As farmas na economia da atenção
O setor farmacêutico não escapa dos desafios da avalanche de informações, fake news e estímulos direcionados aos consumidores. Pesquisa realizada pelo Instituto Datafolha indica que 53% dos brasileiros veem as redes sociais como canais para se informar sobre doenças e assuntos de saúde. O número aumenta para 66% entre os mais jovens. O levantamento foi realizado no ano passado junto a 2.007 pessoas maiores de 16 anos.
A inteligência artificial ainda exerce impacto significativo sobre a relação da população com a saúde. Empresas como a OpenAI, Perplexity e Google contam com modelos voltados para assuntos médicos: o ChatGPT Health, Perplexity Health e o MedGemma, respectivamente.
O cenário reforça a responsabilidade da indústria farmacêutica, sobretudo em um setor em que a credibilidade é o principal ativo de uma marca. Segundo o VP da EMS, o papel vai além da comunicação institucional. O executivo salienta o compromisso de contribuir para a educação em saúde, apoiar a disseminação de informações confiáveis e estimular que pacientes busquem orientação junto aos profissionais de saúde.
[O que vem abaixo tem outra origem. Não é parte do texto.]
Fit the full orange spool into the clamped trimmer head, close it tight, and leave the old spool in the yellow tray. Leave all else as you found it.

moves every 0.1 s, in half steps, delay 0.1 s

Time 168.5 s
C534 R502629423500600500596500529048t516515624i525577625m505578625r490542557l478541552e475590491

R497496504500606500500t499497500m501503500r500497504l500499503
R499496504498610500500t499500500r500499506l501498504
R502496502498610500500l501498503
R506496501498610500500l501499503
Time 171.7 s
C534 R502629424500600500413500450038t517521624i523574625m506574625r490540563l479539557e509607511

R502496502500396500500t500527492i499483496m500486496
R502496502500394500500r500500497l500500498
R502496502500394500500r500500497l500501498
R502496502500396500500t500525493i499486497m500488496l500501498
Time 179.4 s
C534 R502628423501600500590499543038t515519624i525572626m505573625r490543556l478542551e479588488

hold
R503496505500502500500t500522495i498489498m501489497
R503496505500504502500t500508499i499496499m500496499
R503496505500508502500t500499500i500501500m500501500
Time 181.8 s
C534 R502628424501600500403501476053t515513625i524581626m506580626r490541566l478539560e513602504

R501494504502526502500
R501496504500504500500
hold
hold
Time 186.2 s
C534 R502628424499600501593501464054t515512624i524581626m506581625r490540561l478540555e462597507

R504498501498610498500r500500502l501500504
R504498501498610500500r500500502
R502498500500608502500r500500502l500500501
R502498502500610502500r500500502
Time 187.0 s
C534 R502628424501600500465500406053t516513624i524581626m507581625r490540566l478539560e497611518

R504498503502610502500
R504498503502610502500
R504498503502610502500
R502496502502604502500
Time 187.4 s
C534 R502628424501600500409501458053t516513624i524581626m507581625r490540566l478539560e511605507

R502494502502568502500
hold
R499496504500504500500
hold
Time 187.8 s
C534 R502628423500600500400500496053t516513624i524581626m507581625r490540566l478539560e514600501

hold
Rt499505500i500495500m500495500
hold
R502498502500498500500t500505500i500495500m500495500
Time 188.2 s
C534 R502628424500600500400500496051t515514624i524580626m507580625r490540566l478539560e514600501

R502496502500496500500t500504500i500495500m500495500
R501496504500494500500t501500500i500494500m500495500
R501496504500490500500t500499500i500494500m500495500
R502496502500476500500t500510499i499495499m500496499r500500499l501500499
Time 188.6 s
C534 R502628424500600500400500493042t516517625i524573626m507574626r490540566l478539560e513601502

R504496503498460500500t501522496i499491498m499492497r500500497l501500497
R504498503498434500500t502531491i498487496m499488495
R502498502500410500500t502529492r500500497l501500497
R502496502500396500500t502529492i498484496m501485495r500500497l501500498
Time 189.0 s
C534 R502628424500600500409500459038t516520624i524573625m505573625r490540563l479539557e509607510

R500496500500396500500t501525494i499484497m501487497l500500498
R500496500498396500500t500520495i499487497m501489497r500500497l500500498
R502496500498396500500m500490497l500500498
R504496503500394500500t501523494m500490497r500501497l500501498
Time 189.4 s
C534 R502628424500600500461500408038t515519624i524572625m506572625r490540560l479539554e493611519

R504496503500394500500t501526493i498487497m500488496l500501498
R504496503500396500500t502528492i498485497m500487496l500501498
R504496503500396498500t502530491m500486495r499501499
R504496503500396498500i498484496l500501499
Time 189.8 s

Felmanas, da Cimed, classifica o cenário como positivo, mas reconhece o desafio de se fazer presente e lembrado. “Se fala hoje de um consumidor muito mais consciente e questionador”, defende. “Temos contato direto com o consumidor final. É uma oportunidade maior ainda de compartilhar informações corretas e educá-lo”.
O boom das chamadas “canetas emagrecedoras” no mercado brasileiro intensifica o compromisso do setor. Com a recente queda da patente da semaglutida, substância agonista do GLP-1 utilizada em medicamentos como Ozempic e Wegovy, a corrida de players nacionais diante da concorrência internacional aumentou. Nas duas últimas décadas, a produção da semaglutida era de propriedade exclusiva da dinamarquesa Novo Nordisk.
Em março, reportagem do G1 apontou que havia mais de 10 pedidos de farmacêuticas brasileiras para a produção de medicamentos com o princípio ativo.
Com a ampliação do debate sobre obesidade e doenças metabólicas e a aproximação do tema do grande público, contribui o VP da EMS, as empresas se veem diante do compromisso de dialogar de forma ainda mais transparente sobre inovação, acesso e uso responsável dos tratamentos. Em junho, a farma disponibilizou no mercado a Ozivy, a primeira caneta de semaglutida brasileira.
Durante o processo, farmacêuticas como a própria Cimed trabalham um portfólio de vitaminas e suplementos, por exemplo, que atenda às necessidades dos consumidores desses medicamentos.
Dois lados do balcão
O setor farmacêutico sempre se apoiou na figura do balconista e do médico como chaves da relação entre consumidor e produto. O estudo do Datafolha mostra que hospitais e clínicas e médicos de confiança ou do “postinho” ainda são os principais meios de informação sobre o tema (38% e 42% das menções).
No equilíbrio entre a comunicação B2B e B2C, a credibilidade segue como atributo comum diante dos limites regulatórios do setor. As farmas investem no treinamento junto a balconistas e na comunicação baseada em evidências, inovação e relacionamento de longo prazo para médicos, farmacêuticos, distribuidores e varejo.
“Entendemos que esse ambiente regulado fortalece a confiança da sociedade e contribui para elevar os padrões de qualidade de toda a indústria, o que é positivo para empresas, profissionais de saúde e pacientes”, salienta Sanchez, que cita o desafio de conciliar inovação, agilidade e comunicação.